Java 中的连续页面/物理内存

发布于 2024-07-18 05:47:58 字数 467 浏览 5 评论 0原文

我的目标是确保在java中分配的数组是跨连续的物理内存分配的。 我遇到的问题是,数组分配的页面在物理内存中往往不是连续的,除非我分配一个非常大的数组。

我的问题是:

  • 为什么一个非常大的数组可以确保 物理内存中连续的页?
  • 有没有什么方法可以确保数组在物理内存中分配,而不涉及使数组变得很大?
  • 如何在不测量缓存命中/缓存未命中的情况下判断 Java 对象/数组存在于哪个页面或物理地址?

我不是在寻找答案来询问为什么我在 java 中这样做。 我知道 C 会“解决我的问题”,并且我违背了 java 的基本性质。 尽管如此,我这样做还是有充分的理由的。

答案不必保证始终有效。 我正在寻找大多数时候有效的答案。 对于任何一个理性的 Java 程序员都不会写出的创造性的、开箱即用的答案,可以加分。 特定于平台(x86 32 位 64 位)是可以的。
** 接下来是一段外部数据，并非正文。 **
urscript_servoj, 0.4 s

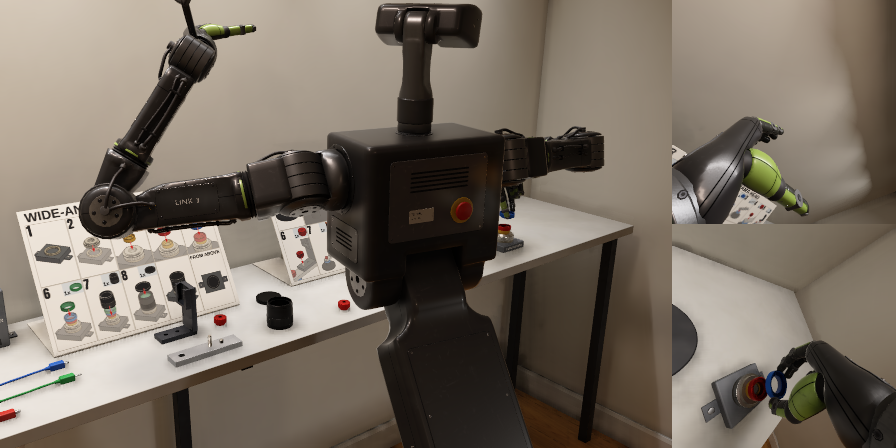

My goal is to ensure that an array allocated in java is allocated across contiguous physical memory. The issue that I've run into is that the pages an array is allocated across tend not to be contiguous in physical memory, unless I allocate a really large array.

My questions are:

  • Why does a really large array ensure
    pages which are contiguous in physical memory?
  • Is there any way to ensure an array is allocated across physical memory, that doesn't involve making the array really large?
  • How can I tell what page or physical address a Java object/array exists in, without measuring cache hits/cache misses?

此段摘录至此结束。